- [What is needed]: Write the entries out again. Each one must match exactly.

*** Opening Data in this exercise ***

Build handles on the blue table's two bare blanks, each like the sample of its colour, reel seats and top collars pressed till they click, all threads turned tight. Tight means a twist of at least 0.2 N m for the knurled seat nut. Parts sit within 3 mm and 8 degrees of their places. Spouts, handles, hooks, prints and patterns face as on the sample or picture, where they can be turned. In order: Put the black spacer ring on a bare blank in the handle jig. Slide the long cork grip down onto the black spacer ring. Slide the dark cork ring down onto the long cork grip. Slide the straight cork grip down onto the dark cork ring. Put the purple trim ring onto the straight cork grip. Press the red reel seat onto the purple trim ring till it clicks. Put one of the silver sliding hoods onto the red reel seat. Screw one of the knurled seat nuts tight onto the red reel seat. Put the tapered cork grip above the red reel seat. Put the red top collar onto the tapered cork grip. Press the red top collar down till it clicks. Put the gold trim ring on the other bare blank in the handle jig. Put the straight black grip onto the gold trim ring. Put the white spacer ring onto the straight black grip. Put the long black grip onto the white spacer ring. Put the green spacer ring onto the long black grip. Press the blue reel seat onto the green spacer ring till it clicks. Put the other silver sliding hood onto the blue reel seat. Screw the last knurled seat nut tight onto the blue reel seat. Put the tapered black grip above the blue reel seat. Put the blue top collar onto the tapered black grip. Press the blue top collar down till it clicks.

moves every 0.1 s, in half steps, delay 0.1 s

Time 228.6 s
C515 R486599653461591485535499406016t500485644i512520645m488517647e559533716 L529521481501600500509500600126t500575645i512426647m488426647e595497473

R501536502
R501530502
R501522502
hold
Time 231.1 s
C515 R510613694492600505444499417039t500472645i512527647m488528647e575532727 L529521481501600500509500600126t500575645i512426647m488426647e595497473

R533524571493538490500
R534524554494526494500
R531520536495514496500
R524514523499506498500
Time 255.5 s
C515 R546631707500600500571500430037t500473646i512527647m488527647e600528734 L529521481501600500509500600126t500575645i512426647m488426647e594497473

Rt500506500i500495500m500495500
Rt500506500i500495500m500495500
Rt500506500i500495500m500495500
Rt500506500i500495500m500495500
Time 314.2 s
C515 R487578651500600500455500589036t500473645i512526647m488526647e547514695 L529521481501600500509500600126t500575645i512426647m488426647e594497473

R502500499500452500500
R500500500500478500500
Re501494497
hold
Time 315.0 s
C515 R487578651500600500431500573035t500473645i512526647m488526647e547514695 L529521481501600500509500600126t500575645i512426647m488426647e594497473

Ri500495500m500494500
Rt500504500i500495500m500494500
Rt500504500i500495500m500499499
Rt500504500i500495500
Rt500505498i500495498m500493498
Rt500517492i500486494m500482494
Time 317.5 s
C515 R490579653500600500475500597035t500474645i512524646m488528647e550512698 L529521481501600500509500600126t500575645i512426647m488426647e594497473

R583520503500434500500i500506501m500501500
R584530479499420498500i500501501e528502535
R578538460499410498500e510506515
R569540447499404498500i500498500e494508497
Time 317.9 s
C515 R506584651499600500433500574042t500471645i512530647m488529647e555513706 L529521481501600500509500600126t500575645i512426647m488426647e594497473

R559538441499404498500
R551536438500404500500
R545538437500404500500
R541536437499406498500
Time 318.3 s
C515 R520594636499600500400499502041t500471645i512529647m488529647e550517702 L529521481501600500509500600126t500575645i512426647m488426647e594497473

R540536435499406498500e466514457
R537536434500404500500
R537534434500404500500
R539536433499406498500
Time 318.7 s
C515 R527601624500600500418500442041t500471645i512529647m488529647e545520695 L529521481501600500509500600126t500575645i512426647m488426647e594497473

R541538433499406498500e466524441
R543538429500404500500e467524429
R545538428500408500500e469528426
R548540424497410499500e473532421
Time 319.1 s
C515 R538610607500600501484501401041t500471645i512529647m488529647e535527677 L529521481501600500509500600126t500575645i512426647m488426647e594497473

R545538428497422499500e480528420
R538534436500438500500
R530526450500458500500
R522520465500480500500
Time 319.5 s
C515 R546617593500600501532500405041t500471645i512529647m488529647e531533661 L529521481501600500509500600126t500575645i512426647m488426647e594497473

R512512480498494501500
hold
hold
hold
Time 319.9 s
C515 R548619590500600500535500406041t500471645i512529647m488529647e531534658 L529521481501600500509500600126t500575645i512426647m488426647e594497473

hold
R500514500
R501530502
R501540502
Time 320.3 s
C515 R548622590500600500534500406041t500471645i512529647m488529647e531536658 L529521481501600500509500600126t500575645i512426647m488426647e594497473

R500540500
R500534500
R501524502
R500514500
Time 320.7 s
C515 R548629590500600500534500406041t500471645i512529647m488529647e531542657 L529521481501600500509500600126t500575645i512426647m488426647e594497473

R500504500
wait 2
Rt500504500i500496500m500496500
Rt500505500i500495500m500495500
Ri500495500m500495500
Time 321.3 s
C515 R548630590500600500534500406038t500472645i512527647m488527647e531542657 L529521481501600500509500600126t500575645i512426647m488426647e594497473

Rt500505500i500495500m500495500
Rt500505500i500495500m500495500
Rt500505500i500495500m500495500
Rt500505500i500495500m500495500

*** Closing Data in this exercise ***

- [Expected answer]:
Build handles on the blue table's two bare blanks, each like the sample of its colour, reel seats and top collars pressed till they click, all threads turned tight. Tight means a twist of at least 0.2 N m for the knurled seat nut. Parts sit within 3 mm and 8 degrees of their places. Spouts, handles, hooks, prints and patterns face as on the sample or picture, where they can be turned. In order: Put the black spacer ring on a bare blank in the handle jig. Slide the long cork grip down onto the black spacer ring. Slide the dark cork ring down onto the long cork grip. Slide the straight cork grip down onto the dark cork ring. Put the purple trim ring onto the straight cork grip. Press the red reel seat onto the purple trim ring till it clicks. Put one of the silver sliding hoods onto the red reel seat. Screw one of the knurled seat nuts tight onto the red reel seat. Put the tapered cork grip above the red reel seat. Put the red top collar onto the tapered cork grip. Press the red top collar down till it clicks. Put the gold trim ring on the other bare blank in the handle jig. Put the straight black grip onto the gold trim ring. Put the white spacer ring onto the straight black grip. Put the long black grip onto the white spacer ring. Put the green spacer ring onto the long black grip. Press the blue reel seat onto the green spacer ring till it clicks. Put the other silver sliding hood onto the blue reel seat. Screw the last knurled seat nut tight onto the blue reel seat. Put the tapered black grip above the blue reel seat. Put the blue top collar onto the tapered black grip. Press the blue top collar down till it clicks.

moves every 0.1 s, in half steps, delay 0.1 s

Time 228.6 s
C515 R486599653461591485535499406016t500485644i512520645m488517647e559533716 L529521481501600500509500600126t500575645i512426647m488426647e595497473

R501536502
R501530502
R501522502
hold
Time 231.1 s
C515 R510613694492600505444499417039t500472645i512527647m488528647e575532727 L529521481501600500509500600126t500575645i512426647m488426647e595497473

R533524571493538490500
R534524554494526494500
R531520536495514496500
R524514523499506498500
Time 255.5 s
C515 R546631707500600500571500430037t500473646i512527647m488527647e600528734 L529521481501600500509500600126t500575645i512426647m488426647e594497473

Rt500506500i500495500m500495500
Rt500506500i500495500m500495500
Rt500506500i500495500m500495500
Rt500506500i500495500m500495500
Time 314.2 s
C515 R487578651500600500455500589036t500473645i512526647m488526647e547514695 L529521481501600500509500600126t500575645i512426647m488426647e594497473

R502500499500452500500
R500500500500478500500
Re501494497
hold
Time 315.0 s
C515 R487578651500600500431500573035t500473645i512526647m488526647e547514695 L529521481501600500509500600126t500575645i512426647m488426647e594497473

Ri500495500m500494500
Rt500504500i500495500m500494500
Rt500504500i500495500m500499499
Rt500504500i500495500
Rt500505498i500495498m500493498
Rt500517492i500486494m500482494
Time 317.5 s
C515 R490579653500600500475500597035t500474645i512524646m488528647e550512698 L529521481501600500509500600126t500575645i512426647m488426647e594497473

R583520503500434500500i500506501m500501500
R584530479499420498500i500501501e528502535
R578538460499410498500e510506515
R569540447499404498500i500498500e494508497
Time 317.9 s
C515 R506584651499600500433500574042t500471645i512530647m488529647e555513706 L529521481501600500509500600126t500575645i512426647m488426647e594497473

R559538441499404498500
R551536438500404500500
R545538437500404500500
R541536437499406498500
Time 318.3 s
C515 R520594636499600500400499502041t500471645i512529647m488529647e550517702 L529521481501600500509500600126t500575645i512426647m488426647e594497473

R540536435499406498500e466514457
R537536434500404500500
R537534434500404500500
R539536433499406498500
Time 318.7 s
C515 R527601624500600500418500442041t500471645i512529647m488529647e545520695 L529521481501600500509500600126t500575645i512426647m488426647e594497473

R541538433499406498500e466524441
R543538429500404500500e467524429
R545538428500408500500e469528426
R548540424497410499500e473532421
Time 319.1 s
C515 R538610607500600501484501401041t500471645i512529647m488529647e535527677 L529521481501600500509500600126t500575645i512426647m488426647e594497473

R545538428497422499500e480528420
R538534436500438500500
R530526450500458500500
R522520465500480500500
Time 319.5 s
C515 R546617593500600501532500405041t500471645i512529647m488529647e531533661 L529521481501600500509500600126t500575645i512426647m488426647e594497473

R512512480498494501500
hold
hold
hold
Time 319.9 s
C515 R548619590500600500535500406041t500471645i512529647m488529647e531534658 L529521481501600500509500600126t500575645i512426647m488426647e594497473

hold
R500514500
R501530502
R501540502
Time 320.3 s
C515 R548622590500600500534500406041t500471645i512529647m488529647e531536658 L529521481501600500509500600126t500575645i512426647m488426647e594497473

R500540500
R500534500
R501524502
R500514500
Time 320.7 s
C515 R548629590500600500534500406041t500471645i512529647m488529647e531542657 L529521481501600500509500600126t500575645i512426647m488426647e594497473

R500504500
wait 2
Rt500504500i500496500m500496500
Rt500505500i500495500m500495500
Ri500495500m500495500
Time 321.3 s
C515 R548630590500600500534500406038t500472645i512527647m488527647e531542657 L529521481501600500509500600126t500575645i512426647m488426647e594497473

Rt500505500i500495500m500495500
Rt500505500i500495500m500495500
Rt500505500i500495500m500495500
Rt500505500i500495500m500495500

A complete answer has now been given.